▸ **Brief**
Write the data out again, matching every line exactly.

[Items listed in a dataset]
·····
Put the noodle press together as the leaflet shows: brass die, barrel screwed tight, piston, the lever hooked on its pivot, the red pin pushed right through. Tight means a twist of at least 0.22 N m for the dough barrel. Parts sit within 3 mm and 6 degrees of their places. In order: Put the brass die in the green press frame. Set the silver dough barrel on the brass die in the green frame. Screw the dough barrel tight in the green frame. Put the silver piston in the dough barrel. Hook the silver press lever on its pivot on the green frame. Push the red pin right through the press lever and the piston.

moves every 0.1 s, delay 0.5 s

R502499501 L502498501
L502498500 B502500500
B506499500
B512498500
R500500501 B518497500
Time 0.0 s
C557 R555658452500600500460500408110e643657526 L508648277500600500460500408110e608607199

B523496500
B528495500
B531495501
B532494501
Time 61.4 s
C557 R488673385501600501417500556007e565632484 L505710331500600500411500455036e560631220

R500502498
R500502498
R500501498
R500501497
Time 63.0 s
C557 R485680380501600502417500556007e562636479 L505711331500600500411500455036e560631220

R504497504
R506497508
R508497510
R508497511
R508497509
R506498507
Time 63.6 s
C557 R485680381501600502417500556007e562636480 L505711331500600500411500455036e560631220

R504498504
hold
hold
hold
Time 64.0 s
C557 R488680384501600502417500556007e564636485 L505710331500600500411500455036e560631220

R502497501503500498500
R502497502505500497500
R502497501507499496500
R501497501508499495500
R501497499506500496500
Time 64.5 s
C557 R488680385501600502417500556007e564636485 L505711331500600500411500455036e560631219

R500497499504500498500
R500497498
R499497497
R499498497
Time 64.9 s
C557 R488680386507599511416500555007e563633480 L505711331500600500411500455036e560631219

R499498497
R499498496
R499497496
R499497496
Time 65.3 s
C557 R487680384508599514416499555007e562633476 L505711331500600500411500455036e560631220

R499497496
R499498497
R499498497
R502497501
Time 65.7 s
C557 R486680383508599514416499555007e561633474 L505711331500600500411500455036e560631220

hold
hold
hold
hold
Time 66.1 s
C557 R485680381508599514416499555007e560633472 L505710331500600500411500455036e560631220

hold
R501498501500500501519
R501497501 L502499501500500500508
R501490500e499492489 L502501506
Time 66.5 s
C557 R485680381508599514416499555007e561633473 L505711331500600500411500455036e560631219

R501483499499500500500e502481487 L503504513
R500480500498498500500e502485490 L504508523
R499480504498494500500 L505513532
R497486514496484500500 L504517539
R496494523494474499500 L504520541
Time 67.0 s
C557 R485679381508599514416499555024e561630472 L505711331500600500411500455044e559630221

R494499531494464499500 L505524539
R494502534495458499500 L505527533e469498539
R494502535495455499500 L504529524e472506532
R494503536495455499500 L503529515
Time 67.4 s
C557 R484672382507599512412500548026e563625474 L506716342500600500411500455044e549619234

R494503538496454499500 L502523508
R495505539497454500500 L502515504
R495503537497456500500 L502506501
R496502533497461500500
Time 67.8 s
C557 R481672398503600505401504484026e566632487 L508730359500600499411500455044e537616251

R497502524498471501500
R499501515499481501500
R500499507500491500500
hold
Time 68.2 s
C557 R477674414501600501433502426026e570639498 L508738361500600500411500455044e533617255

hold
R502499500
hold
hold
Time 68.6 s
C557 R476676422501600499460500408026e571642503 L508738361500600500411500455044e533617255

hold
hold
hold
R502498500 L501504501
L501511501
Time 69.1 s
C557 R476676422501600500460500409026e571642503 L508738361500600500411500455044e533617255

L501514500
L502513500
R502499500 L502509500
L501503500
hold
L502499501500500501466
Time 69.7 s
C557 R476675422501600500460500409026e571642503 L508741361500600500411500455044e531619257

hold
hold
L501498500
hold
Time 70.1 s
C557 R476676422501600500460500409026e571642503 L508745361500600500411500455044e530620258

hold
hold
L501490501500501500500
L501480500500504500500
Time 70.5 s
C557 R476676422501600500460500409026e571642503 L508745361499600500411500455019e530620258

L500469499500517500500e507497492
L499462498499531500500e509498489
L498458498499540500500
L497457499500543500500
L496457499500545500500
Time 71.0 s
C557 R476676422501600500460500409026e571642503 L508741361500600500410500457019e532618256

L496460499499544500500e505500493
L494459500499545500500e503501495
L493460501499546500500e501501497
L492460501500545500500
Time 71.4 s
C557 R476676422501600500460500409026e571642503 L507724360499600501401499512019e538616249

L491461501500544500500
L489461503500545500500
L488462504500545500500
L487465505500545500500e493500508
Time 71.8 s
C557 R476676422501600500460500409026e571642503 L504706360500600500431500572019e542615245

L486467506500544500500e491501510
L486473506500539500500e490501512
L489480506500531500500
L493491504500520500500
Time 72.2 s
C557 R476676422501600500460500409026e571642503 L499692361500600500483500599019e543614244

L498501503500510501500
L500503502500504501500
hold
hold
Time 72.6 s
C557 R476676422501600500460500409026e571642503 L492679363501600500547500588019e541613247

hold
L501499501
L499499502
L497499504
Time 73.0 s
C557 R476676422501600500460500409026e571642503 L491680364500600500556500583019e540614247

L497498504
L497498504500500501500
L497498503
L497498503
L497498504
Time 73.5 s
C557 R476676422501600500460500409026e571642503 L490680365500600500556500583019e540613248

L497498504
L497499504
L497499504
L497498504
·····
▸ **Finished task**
Put the noodle press together as the leaflet shows: brass die, barrel screwed tight, piston, the lever hooked on its pivot, the red pin pushed right through. Tight means a twist of at least 0.22 N m for the dough barrel. Parts sit within 3 mm and 6 degrees of their places. In order: Put the brass die in the green press frame. Set the silver dough barrel on the brass die in the green frame. Screw the dough barrel tight in the green frame. Put the silver piston in the dough barrel. Hook the silver press lever on its pivot on the green frame. Push the red pin right through the press lever and the piston.

moves every 0.1 s, delay 0.5 s

R502499501 L502498501
L502498500 B502500500
B506499500
B512498500
R500500501 B518497500
Time 0.0 s
C557 R555658452500600500460500408110e643657526 L508648277500600500460500408110e608607199

B523496500
B528495500
B531495501
B532494501
Time 61.4 s
C557 R488673385501600501417500556007e565632484 L505710331500600500411500455036e560631220

R500502498
R500502498
R500501498
R500501497
Time 63.0 s
C557 R485680380501600502417500556007e562636479 L505711331500600500411500455036e560631220

R504497504
R506497508
R508497510
R508497511
R508497509
R506498507
Time 63.6 s
C557 R485680381501600502417500556007e562636480 L505711331500600500411500455036e560631220

R504498504
hold
hold
hold
Time 64.0 s
C557 R488680384501600502417500556007e564636485 L505710331500600500411500455036e560631220

R502497501503500498500
R502497502505500497500
R502497501507499496500
R501497501508499495500
R501497499506500496500
Time 64.5 s
C557 R488680385501600502417500556007e564636485 L505711331500600500411500455036e560631219

R500497499504500498500
R500497498
R499497497
R499498497
Time 64.9 s
C557 R488680386507599511416500555007e563633480 L505711331500600500411500455036e560631219

R499498497
R499498496
R499497496
R499497496
Time 65.3 s
C557 R487680384508599514416499555007e562633476 L505711331500600500411500455036e560631220

R499497496
R499498497
R499498497
R502497501
Time 65.7 s
C557 R486680383508599514416499555007e561633474 L505711331500600500411500455036e560631220

hold
hold
hold
hold
Time 66.1 s
C557 R485680381508599514416499555007e560633472 L505710331500600500411500455036e560631220

hold
R501498501500500501519
R501497501 L502499501500500500508
R501490500e499492489 L502501506
Time 66.5 s
C557 R485680381508599514416499555007e561633473 L505711331500600500411500455036e560631219

R501483499499500500500e502481487 L503504513
R500480500498498500500e502485490 L504508523
R499480504498494500500 L505513532
R497486514496484500500 L504517539
R496494523494474499500 L504520541
Time 67.0 s
C557 R485679381508599514416499555024e561630472 L505711331500600500411500455044e559630221

R494499531494464499500 L505524539
R494502534495458499500 L505527533e469498539
R494502535495455499500 L504529524e472506532
R494503536495455499500 L503529515
Time 67.4 s
C557 R484672382507599512412500548026e563625474 L506716342500600500411500455044e549619234

R494503538496454499500 L502523508
R495505539497454500500 L502515504
R495503537497456500500 L502506501
R496502533497461500500
Time 67.8 s
C557 R481672398503600505401504484026e566632487 L508730359500600499411500455044e537616251

R497502524498471501500
R499501515499481501500
R500499507500491500500
hold
Time 68.2 s
C557 R477674414501600501433502426026e570639498 L508738361500600500411500455044e533617255

hold
R502499500
hold
hold
Time 68.6 s
C557 R476676422501600499460500408026e571642503 L508738361500600500411500455044e533617255

hold
hold
hold
R502498500 L501504501
L501511501
Time 69.1 s
C557 R476676422501600500460500409026e571642503 L508738361500600500411500455044e533617255

L501514500
L502513500
R502499500 L502509500
L501503500
hold
L502499501500500501466
Time 69.7 s
C557 R476675422501600500460500409026e571642503 L508741361500600500411500455044e531619257

hold
hold
L501498500
hold
Time 70.1 s
C557 R476676422501600500460500409026e571642503 L508745361500600500411500455044e530620258

hold
hold
L501490501500501500500
L501480500500504500500
Time 70.5 s
C557 R476676422501600500460500409026e571642503 L508745361499600500411500455019e530620258

L500469499500517500500e507497492
L499462498499531500500e509498489
L498458498499540500500
L497457499500543500500
L496457499500545500500
Time 71.0 s
C557 R476676422501600500460500409026e571642503 L508741361500600500410500457019e532618256

L496460499499544500500e505500493
L494459500499545500500e503501495
L493460501499546500500e501501497
L492460501500545500500
Time 71.4 s
C557 R476676422501600500460500409026e571642503 L507724360499600501401499512019e538616249

L491461501500544500500
L489461503500545500500
L488462504500545500500
L487465505500545500500e493500508
Time 71.8 s
C557 R476676422501600500460500409026e571642503 L504706360500600500431500572019e542615245

L486467506500544500500e491501510
L486473506500539500500e490501512
L489480506500531500500
L493491504500520500500
Time 72.2 s
C557 R476676422501600500460500409026e571642503 L499692361500600500483500599019e543614244

L498501503500510501500
L500503502500504501500
hold
hold
Time 72.6 s
C557 R476676422501600500460500409026e571642503 L492679363501600500547500588019e541613247

hold
L501499501
L499499502
L497499504
Time 73.0 s
C557 R476676422501600500460500409026e571642503 L491680364500600500556500583019e540614247

L497498504
L497498504500500501500
L497498503
L497498503
L497498504
Time 73.5 s
C557 R476676422501600500460500409026e571642503 L490680365500600500556500583019e540613248

L497498504
L497499504
L497499504
L497498504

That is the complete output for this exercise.